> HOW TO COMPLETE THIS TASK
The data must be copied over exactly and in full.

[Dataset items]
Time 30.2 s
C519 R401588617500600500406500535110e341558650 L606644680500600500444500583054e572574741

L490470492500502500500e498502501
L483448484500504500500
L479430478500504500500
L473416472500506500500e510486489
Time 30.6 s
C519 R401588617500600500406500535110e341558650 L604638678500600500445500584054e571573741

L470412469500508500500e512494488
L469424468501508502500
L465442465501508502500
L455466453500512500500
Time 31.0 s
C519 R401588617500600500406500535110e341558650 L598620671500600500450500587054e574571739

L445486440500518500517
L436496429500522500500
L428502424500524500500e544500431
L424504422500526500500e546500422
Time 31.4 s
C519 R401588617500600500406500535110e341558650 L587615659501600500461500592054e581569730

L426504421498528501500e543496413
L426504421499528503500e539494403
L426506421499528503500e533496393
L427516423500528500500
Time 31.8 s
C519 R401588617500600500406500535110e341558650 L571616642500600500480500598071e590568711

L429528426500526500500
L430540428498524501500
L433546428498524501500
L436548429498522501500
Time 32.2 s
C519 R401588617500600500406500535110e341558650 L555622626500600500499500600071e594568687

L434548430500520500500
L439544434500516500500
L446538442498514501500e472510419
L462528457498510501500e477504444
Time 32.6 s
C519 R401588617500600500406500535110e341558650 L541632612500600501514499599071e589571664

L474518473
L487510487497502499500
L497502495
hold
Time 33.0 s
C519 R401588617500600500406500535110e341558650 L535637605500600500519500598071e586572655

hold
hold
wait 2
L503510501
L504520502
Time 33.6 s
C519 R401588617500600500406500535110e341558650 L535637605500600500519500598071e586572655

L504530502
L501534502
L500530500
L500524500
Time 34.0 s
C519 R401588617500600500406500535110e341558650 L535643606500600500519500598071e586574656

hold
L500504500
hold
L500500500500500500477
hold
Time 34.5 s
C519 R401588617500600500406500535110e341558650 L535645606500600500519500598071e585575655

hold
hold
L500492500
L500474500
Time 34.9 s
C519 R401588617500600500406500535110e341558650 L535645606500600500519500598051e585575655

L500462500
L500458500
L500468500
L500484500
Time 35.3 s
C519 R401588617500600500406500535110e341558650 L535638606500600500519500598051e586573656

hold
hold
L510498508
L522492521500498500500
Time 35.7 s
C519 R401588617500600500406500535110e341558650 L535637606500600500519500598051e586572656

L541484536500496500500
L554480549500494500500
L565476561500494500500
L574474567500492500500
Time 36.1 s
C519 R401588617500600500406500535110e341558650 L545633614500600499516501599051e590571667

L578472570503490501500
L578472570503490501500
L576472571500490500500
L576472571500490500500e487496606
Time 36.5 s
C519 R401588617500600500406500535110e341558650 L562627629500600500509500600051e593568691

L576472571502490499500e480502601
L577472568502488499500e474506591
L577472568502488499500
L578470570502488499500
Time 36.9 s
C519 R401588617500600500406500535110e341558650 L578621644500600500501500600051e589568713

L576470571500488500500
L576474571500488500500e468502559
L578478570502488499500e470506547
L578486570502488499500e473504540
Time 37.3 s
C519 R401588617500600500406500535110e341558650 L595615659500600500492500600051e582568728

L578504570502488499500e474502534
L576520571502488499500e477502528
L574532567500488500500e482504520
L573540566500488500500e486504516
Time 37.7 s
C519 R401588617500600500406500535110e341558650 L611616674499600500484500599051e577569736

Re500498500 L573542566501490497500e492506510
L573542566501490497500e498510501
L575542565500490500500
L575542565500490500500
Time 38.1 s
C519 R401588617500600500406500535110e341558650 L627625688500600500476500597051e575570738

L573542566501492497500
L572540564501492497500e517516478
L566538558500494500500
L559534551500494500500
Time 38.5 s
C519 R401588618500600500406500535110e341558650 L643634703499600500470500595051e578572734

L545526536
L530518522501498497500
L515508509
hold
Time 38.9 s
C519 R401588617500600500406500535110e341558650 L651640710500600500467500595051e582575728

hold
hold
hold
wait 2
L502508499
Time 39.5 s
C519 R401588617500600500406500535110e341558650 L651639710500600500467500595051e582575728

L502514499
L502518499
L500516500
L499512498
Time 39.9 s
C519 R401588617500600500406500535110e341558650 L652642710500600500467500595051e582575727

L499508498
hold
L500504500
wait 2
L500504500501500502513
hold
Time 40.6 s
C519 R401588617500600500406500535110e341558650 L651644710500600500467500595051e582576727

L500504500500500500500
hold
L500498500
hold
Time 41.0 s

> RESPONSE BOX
Time 30.2 s
C519 R401588617500600500406500535110e341558650 L606644680500600500444500583054e572574741

L490470492500502500500e498502501
L483448484500504500500
L479430478500504500500
L473416472500506500500e510486489
Time 30.6 s
C519 R401588617500600500406500535110e341558650 L604638678500600500445500584054e571573741

L470412469500508500500e512494488
L469424468501508502500
L465442465501508502500
L455466453500512500500
Time 31.0 s
C519 R401588617500600500406500535110e341558650 L598620671500600500450500587054e574571739

L445486440500518500517
L436496429500522500500
L428502424500524500500e544500431
L424504422500526500500e546500422
Time 31.4 s
C519 R401588617500600500406500535110e341558650 L587615659501600500461500592054e581569730

L426504421498528501500e543496413
L426504421499528503500e539494403
L426506421499528503500e533496393
L427516423500528500500
Time 31.8 s
C519 R401588617500600500406500535110e341558650 L571616642500600500480500598071e590568711

L429528426500526500500
L430540428498524501500
L433546428498524501500
L436548429498522501500
Time 32.2 s
C519 R401588617500600500406500535110e341558650 L555622626500600500499500600071e594568687

L434548430500520500500
L439544434500516500500
L446538442498514501500e472510419
L462528457498510501500e477504444
Time 32.6 s
C519 R401588617500600500406500535110e341558650 L541632612500600501514499599071e589571664

L474518473
L487510487497502499500
L497502495
hold
Time 33.0 s
C519 R401588617500600500406500535110e341558650 L535637605500600500519500598071e586572655

hold
hold
wait 2
L503510501
L504520502
Time 33.6 s
C519 R401588617500600500406500535110e341558650 L535637605500600500519500598071e586572655

L504530502
L501534502
L500530500
L500524500
Time 34.0 s
C519 R401588617500600500406500535110e341558650 L535643606500600500519500598071e586574656

hold
L500504500
hold
L500500500500500500477
hold
Time 34.5 s
C519 R401588617500600500406500535110e341558650 L535645606500600500519500598071e585575655

hold
hold
L500492500
L500474500
Time 34.9 s
C519 R401588617500600500406500535110e341558650 L535645606500600500519500598051e585575655

L500462500
L500458500
L500468500
L500484500
Time 35.3 s
C519 R401588617500600500406500535110e341558650 L535638606500600500519500598051e586573656

hold
hold
L510498508
L522492521500498500500
Time 35.7 s
C519 R401588617500600500406500535110e341558650 L535637606500600500519500598051e586572656

L541484536500496500500
L554480549500494500500
L565476561500494500500
L574474567500492500500
Time 36.1 s
C519 R401588617500600500406500535110e341558650 L545633614500600499516501599051e590571667

L578472570503490501500
L578472570503490501500
L576472571500490500500
L576472571500490500500e487496606
Time 36.5 s
C519 R401588617500600500406500535110e341558650 L562627629500600500509500600051e593568691

L576472571502490499500e480502601
L577472568502488499500e474506591
L577472568502488499500
L578470570502488499500
Time 36.9 s
C519 R401588617500600500406500535110e341558650 L578621644500600500501500600051e589568713

L576470571500488500500
L576474571500488500500e468502559
L578478570502488499500e470506547
L578486570502488499500e473504540
Time 37.3 s
C519 R401588617500600500406500535110e341558650 L595615659500600500492500600051e582568728

L578504570502488499500e474502534
L576520571502488499500e477502528
L574532567500488500500e482504520
L573540566500488500500e486504516
Time 37.7 s
C519 R401588617500600500406500535110e341558650 L611616674499600500484500599051e577569736

Re500498500 L573542566501490497500e492506510
L573542566501490497500e498510501
L575542565500490500500
L575542565500490500500
Time 38.1 s
C519 R401588617500600500406500535110e341558650 L627625688500600500476500597051e575570738

L573542566501492497500
L572540564501492497500e517516478
L566538558500494500500
L559534551500494500500
Time 38.5 s
C519 R401588618500600500406500535110e341558650 L643634703499600500470500595051e578572734

L545526536
L530518522501498497500
L515508509
hold
Time 38.9 s
C519 R401588617500600500406500535110e341558650 L651640710500600500467500595051e582575728

hold
hold
hold
wait 2
L502508499
Time 39.5 s
C519 R401588617500600500406500535110e341558650 L651639710500600500467500595051e582575728

L502514499
L502518499
L500516500
L499512498
Time 39.9 s
C519 R401588617500600500406500535110e341558650 L652642710500600500467500595051e582575727

L499508498
hold
L500504500
wait 2
L500504500501500502513
hold
Time 40.6 s
C519 R401588617500600500406500535110e341558650 L651644710500600500467500595051e582576727

L500504500500500500500
hold
L500498500
hold
Time 41.0 s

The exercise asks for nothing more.